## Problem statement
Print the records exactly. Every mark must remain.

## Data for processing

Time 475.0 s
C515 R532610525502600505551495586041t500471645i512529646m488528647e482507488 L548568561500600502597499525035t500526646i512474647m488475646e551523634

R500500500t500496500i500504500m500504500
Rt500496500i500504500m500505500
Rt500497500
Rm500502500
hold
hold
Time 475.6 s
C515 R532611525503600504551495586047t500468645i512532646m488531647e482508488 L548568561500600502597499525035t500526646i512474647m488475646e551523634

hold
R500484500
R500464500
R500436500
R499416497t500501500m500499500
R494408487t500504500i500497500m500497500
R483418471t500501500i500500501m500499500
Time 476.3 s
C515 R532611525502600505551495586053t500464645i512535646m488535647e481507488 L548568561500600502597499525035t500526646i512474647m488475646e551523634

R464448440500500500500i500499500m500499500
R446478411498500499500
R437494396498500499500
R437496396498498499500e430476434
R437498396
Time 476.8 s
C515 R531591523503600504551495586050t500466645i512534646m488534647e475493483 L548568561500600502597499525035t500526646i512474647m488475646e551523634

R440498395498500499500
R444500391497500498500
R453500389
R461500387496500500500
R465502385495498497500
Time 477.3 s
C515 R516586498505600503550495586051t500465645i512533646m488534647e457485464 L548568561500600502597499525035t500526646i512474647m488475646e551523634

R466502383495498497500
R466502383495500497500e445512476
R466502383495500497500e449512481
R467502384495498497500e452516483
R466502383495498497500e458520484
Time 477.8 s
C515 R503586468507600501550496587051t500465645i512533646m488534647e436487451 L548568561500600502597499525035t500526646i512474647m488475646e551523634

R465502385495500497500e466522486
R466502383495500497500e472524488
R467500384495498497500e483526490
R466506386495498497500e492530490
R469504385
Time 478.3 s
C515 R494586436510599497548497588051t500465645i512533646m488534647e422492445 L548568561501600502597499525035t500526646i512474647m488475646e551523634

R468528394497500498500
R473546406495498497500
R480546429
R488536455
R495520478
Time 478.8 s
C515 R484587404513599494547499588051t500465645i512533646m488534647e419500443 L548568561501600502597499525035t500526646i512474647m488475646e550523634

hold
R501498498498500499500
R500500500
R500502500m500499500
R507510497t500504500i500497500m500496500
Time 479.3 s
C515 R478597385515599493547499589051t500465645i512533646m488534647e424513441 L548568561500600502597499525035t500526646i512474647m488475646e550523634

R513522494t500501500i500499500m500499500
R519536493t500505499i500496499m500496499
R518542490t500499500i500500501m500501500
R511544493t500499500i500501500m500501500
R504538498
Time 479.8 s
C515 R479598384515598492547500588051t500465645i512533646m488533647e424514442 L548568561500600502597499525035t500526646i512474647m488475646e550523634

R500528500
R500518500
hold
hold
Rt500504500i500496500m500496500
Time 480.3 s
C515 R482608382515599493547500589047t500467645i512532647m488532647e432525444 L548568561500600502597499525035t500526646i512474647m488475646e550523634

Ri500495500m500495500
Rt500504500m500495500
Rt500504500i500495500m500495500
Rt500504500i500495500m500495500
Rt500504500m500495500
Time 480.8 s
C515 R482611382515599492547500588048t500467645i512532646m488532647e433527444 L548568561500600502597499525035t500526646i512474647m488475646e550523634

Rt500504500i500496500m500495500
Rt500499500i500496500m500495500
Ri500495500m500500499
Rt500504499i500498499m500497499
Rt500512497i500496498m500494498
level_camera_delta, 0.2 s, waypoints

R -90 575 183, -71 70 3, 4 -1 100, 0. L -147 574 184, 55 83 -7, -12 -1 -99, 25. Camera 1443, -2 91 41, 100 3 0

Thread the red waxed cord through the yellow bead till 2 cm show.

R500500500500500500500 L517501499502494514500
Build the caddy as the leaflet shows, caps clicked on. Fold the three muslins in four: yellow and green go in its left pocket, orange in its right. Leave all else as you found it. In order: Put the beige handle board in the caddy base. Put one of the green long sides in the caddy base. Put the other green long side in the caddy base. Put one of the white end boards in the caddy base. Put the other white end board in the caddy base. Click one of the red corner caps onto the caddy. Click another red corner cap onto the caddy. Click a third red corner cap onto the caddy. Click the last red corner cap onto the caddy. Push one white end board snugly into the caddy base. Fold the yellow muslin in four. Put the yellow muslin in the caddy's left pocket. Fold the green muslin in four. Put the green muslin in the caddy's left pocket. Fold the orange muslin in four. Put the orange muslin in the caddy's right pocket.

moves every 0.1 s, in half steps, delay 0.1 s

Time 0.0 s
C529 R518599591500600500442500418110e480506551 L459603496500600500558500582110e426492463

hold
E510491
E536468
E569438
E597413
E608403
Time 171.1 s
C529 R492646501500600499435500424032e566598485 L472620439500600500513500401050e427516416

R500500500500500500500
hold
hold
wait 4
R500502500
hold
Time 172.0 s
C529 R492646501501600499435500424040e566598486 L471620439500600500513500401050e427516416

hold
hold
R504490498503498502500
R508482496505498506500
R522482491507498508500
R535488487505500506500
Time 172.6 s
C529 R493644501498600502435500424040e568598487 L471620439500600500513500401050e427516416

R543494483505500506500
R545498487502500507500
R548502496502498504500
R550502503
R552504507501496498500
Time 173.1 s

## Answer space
Time 475.0 s
C515 R532610525502600505551495586041t500471645i512529646m488528647e482507488 L548568561500600502597499525035t500526646i512474647m488475646e551523634

R500500500t500496500i500504500m500504500
Rt500496500i500504500m500505500
Rt500497500
Rm500502500
hold
hold
Time 475.6 s
C515 R532611525503600504551495586047t500468645i512532646m488531647e482508488 L548568561500600502597499525035t500526646i512474647m488475646e551523634

hold
R500484500
R500464500
R500436500
R499416497t500501500m500499500
R494408487t500504500i500497500m500497500
R483418471t500501500i500500501m500499500
Time 476.3 s
C515 R532611525502600505551495586053t500464645i512535646m488535647e481507488 L548568561500600502597499525035t500526646i512474647m488475646e551523634

R464448440500500500500i500499500m500499500
R446478411498500499500
R437494396498500499500
R437496396498498499500e430476434
R437498396
Time 476.8 s
C515 R531591523503600504551495586050t500466645i512534646m488534647e475493483 L548568561500600502597499525035t500526646i512474647m488475646e551523634

R440498395498500499500
R444500391497500498500
R453500389
R461500387496500500500
R465502385495498497500
Time 477.3 s
C515 R516586498505600503550495586051t500465645i512533646m488534647e457485464 L548568561500600502597499525035t500526646i512474647m488475646e551523634

R466502383495498497500
R466502383495500497500e445512476
R466502383495500497500e449512481
R467502384495498497500e452516483
R466502383495498497500e458520484
Time 477.8 s
C515 R503586468507600501550496587051t500465645i512533646m488534647e436487451 L548568561500600502597499525035t500526646i512474647m488475646e551523634

R465502385495500497500e466522486
R466502383495500497500e472524488
R467500384495498497500e483526490
R466506386495498497500e492530490
R469504385
Time 478.3 s
C515 R494586436510599497548497588051t500465645i512533646m488534647e422492445 L548568561501600502597499525035t500526646i512474647m488475646e551523634

R468528394497500498500
R473546406495498497500
R480546429
R488536455
R495520478
Time 478.8 s
C515 R484587404513599494547499588051t500465645i512533646m488534647e419500443 L548568561501600502597499525035t500526646i512474647m488475646e550523634

hold
R501498498498500499500
R500500500
R500502500m500499500
R507510497t500504500i500497500m500496500
Time 479.3 s
C515 R478597385515599493547499589051t500465645i512533646m488534647e424513441 L548568561500600502597499525035t500526646i512474647m488475646e550523634

R513522494t500501500i500499500m500499500
R519536493t500505499i500496499m500496499
R518542490t500499500i500500501m500501500
R511544493t500499500i500501500m500501500
R504538498
Time 479.8 s
C515 R479598384515598492547500588051t500465645i512533646m488533647e424514442 L548568561500600502597499525035t500526646i512474647m488475646e550523634

R500528500
R500518500
hold
hold
Rt500504500i500496500m500496500
Time 480.3 s
C515 R482608382515599493547500589047t500467645i512532647m488532647e432525444 L548568561500600502597499525035t500526646i512474647m488475646e550523634

Ri500495500m500495500
Rt500504500m500495500
Rt500504500i500495500m500495500
Rt500504500i500495500m500495500
Rt500504500m500495500
Time 480.8 s
C515 R482611382515599492547500588048t500467645i512532646m488532647e433527444 L548568561500600502597499525035t500526646i512474647m488475646e550523634

Rt500504500i500496500m500495500
Rt500499500i500496500m500495500
Ri500495500m500500499
Rt500504499i500498499m500497499
Rt500512497i500496498m500494498
level_camera_delta, 0.2 s, waypoints

R -90 575 183, -71 70 3, 4 -1 100, 0. L -147 574 184, 55 83 -7, -12 -1 -99, 25. Camera 1443, -2 91 41, 100 3 0

Thread the red waxed cord through the yellow bead till 2 cm show.

R500500500500500500500 L517501499502494514500
Build the caddy as the leaflet shows, caps clicked on. Fold the three muslins in four: yellow and green go in its left pocket, orange in its right. Leave all else as you found it. In order: Put the beige handle board in the caddy base. Put one of the green long sides in the caddy base. Put the other green long side in the caddy base. Put one of the white end boards in the caddy base. Put the other white end board in the caddy base. Click one of the red corner caps onto the caddy. Click another red corner cap onto the caddy. Click a third red corner cap onto the caddy. Click the last red corner cap onto the caddy. Push one white end board snugly into the caddy base. Fold the yellow muslin in four. Put the yellow muslin in the caddy's left pocket. Fold the green muslin in four. Put the green muslin in the caddy's left pocket. Fold the orange muslin in four. Put the orange muslin in the caddy's right pocket.

moves every 0.1 s, in half steps, delay 0.1 s

Time 0.0 s
C529 R518599591500600500442500418110e480506551 L459603496500600500558500582110e426492463

hold
E510491
E536468
E569438
E597413
E608403
Time 171.1 s
C529 R492646501500600499435500424032e566598485 L472620439500600500513500401050e427516416

R500500500500500500500
hold
hold
wait 4
R500502500
hold
Time 172.0 s
C529 R492646501501600499435500424040e566598486 L471620439500600500513500401050e427516416

hold
hold
R504490498503498502500
R508482496505498506500
R522482491507498508500
R535488487505500506500
Time 172.6 s
C529 R493644501498600502435500424040e568598487 L471620439500600500513500401050e427516416

R543494483505500506500
R545498487502500507500
R548502496502498504500
R550502503
R552504507501496498500
Time 173.1 s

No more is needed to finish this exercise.